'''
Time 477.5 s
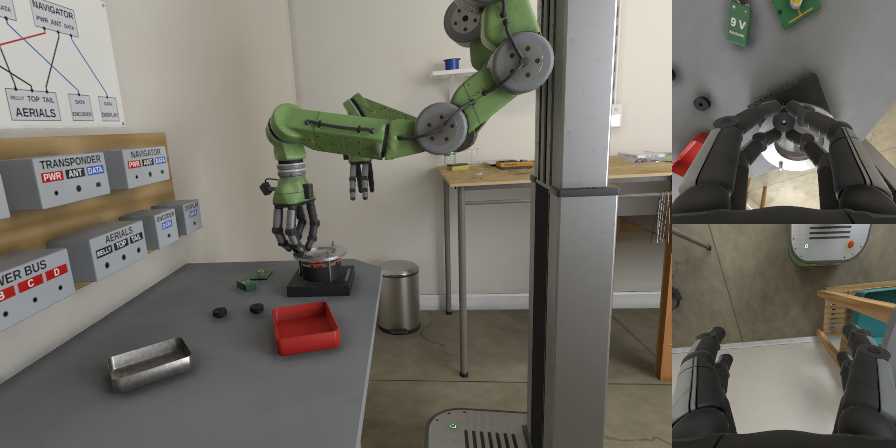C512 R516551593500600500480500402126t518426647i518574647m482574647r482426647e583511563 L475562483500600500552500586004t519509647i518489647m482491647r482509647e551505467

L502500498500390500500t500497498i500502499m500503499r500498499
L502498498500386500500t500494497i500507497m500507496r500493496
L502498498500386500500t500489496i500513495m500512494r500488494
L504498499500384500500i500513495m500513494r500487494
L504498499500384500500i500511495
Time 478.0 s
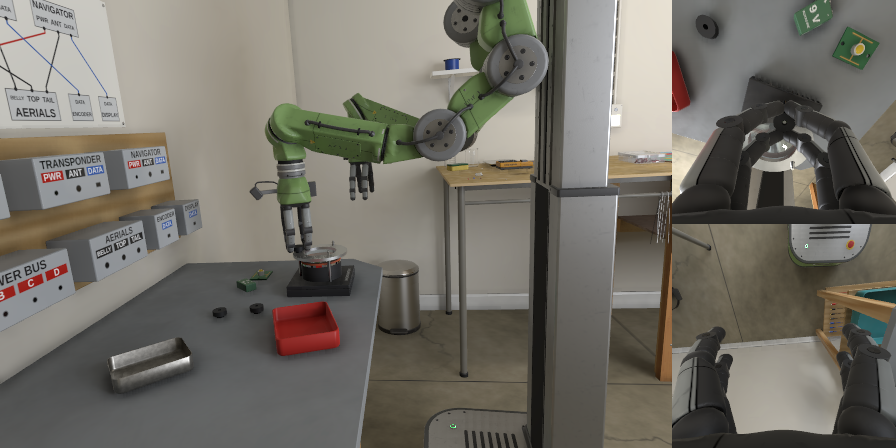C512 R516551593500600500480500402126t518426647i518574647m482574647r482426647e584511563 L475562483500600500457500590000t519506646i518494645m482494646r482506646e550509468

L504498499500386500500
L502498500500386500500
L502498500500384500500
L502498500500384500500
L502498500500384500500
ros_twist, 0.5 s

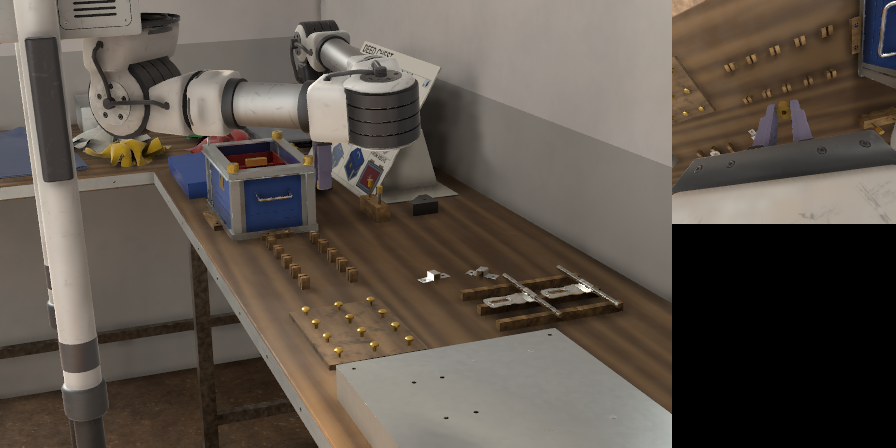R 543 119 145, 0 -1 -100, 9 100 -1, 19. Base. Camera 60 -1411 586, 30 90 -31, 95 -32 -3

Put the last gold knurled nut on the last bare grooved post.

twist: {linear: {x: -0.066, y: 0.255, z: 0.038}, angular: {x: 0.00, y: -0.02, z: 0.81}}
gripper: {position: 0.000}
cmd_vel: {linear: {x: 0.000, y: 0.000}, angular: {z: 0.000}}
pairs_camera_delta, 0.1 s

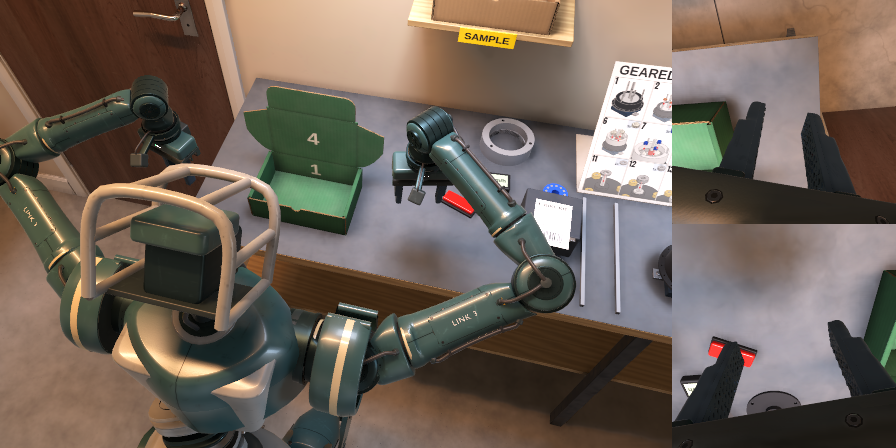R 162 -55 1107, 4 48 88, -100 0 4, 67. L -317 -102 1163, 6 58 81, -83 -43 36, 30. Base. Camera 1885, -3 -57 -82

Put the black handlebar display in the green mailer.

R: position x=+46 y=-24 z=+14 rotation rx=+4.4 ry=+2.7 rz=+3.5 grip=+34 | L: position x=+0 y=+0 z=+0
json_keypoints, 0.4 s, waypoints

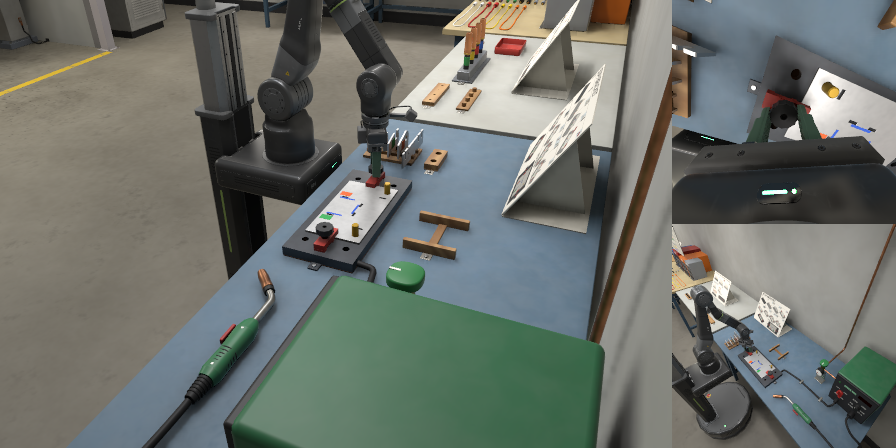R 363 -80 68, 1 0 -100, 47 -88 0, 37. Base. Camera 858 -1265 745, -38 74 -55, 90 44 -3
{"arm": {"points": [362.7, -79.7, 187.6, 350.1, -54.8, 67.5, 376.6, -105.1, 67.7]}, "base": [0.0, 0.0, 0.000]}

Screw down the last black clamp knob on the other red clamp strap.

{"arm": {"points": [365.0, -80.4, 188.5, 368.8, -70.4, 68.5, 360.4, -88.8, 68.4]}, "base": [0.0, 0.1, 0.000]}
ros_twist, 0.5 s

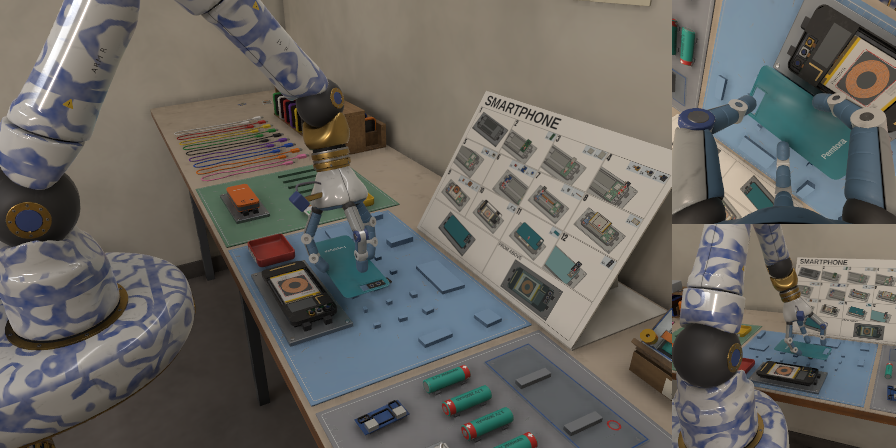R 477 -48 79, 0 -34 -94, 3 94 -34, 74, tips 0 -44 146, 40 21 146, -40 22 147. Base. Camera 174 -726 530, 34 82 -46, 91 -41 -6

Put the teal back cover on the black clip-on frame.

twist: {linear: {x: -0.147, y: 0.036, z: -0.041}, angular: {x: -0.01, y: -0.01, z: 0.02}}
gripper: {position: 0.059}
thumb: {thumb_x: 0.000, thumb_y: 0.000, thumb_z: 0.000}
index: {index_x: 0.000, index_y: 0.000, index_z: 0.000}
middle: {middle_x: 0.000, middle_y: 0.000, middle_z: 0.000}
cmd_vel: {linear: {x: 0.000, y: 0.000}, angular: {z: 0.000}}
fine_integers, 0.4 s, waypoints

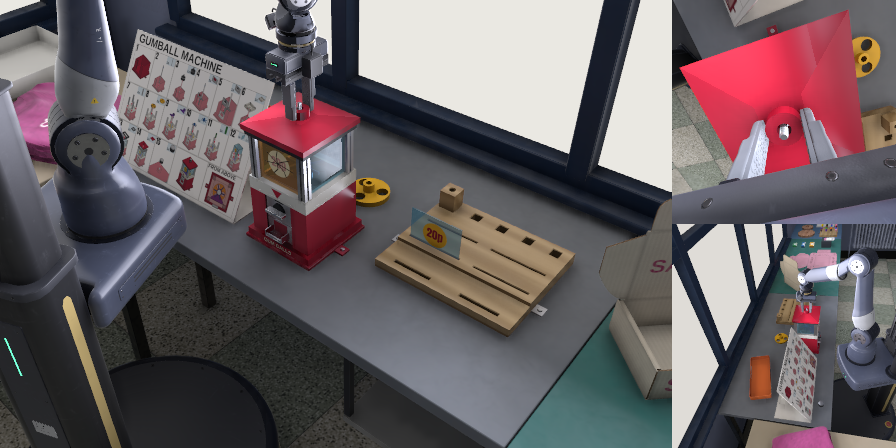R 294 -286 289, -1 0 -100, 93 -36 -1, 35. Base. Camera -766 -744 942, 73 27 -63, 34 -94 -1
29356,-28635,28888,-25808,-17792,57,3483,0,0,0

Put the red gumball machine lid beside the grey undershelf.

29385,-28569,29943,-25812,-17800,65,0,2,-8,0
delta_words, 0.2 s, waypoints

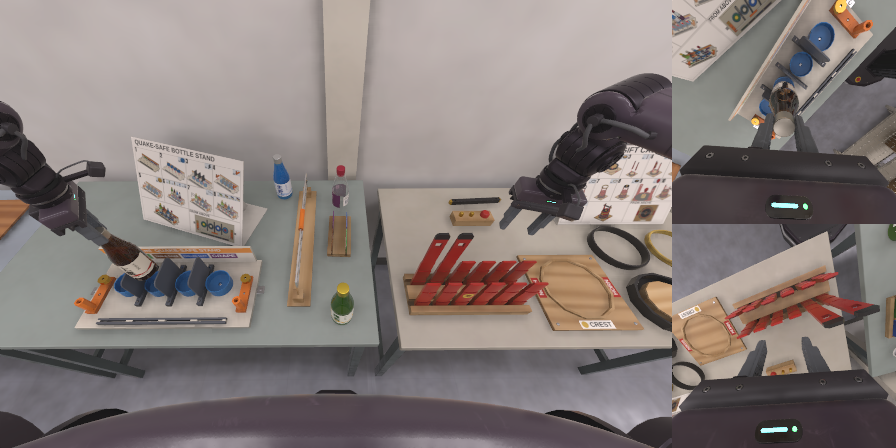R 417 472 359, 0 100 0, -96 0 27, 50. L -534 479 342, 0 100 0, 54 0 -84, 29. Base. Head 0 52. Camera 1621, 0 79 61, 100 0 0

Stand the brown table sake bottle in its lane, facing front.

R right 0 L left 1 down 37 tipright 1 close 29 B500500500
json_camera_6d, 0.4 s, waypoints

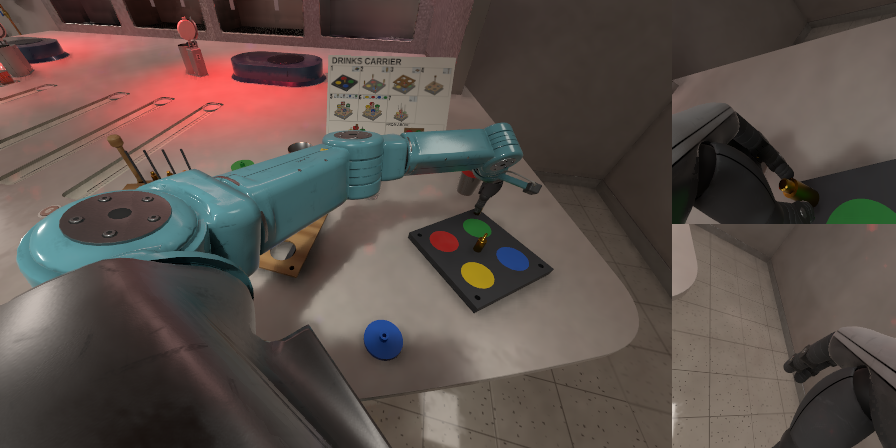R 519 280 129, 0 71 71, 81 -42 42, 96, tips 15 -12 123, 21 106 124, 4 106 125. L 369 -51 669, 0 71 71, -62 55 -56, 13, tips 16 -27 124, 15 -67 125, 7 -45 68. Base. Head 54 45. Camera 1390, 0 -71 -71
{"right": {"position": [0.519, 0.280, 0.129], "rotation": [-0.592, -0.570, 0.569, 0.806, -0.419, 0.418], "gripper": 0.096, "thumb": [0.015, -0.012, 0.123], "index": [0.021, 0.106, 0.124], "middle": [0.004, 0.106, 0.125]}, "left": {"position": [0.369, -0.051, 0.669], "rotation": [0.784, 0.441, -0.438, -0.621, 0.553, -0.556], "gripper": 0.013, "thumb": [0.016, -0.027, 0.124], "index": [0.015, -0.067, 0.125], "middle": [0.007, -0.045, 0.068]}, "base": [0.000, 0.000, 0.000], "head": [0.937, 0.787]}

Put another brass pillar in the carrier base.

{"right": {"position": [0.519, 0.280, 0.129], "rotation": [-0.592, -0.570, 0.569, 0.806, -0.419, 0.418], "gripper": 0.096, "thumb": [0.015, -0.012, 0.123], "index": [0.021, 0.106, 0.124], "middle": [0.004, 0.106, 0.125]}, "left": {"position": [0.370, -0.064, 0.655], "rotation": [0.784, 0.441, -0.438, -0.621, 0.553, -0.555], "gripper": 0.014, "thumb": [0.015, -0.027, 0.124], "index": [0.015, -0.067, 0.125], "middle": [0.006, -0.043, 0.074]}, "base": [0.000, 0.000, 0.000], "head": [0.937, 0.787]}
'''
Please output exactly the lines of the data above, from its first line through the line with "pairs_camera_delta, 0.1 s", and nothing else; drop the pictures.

Time 477.5 s
C512 R516551593500600500480500402126t518426647i518574647m482574647r482426647e583511563 L475562483500600500552500586004t519509647i518489647m482491647r482509647e551505467

L502500498500390500500t500497498i500502499m500503499r500498499
L502498498500386500500t500494497i500507497m500507496r500493496
L502498498500386500500t500489496i500513495m500512494r500488494
L504498499500384500500i500513495m500513494r500487494
L504498499500384500500i500511495
Time 478.0 s
C512 R516551593500600500480500402126t518426647i518574647m482574647r482426647e584511563 L475562483500600500457500590000t519506646i518494645m482494646r482506646e550509468

L504498499500386500500
L502498500500386500500
L502498500500384500500
L502498500500384500500
L502498500500384500500
ros_twist, 0.5 s

R 543 119 145, 0 -1 -100, 9 100 -1, 19. Base. Camera 60 -1411 586, 30 90 -31, 95 -32 -3

Put the last gold knurled nut on the last bare grooved post.

twist: {linear: {x: -0.066, y: 0.255, z: 0.038}, angular: {x: 0.00, y: -0.02, z: 0.81}}
gripper: {position: 0.000}
cmd_vel: {linear: {x: 0.000, y: 0.000}, angular: {z: 0.000}}
pairs_camera_delta, 0.1 s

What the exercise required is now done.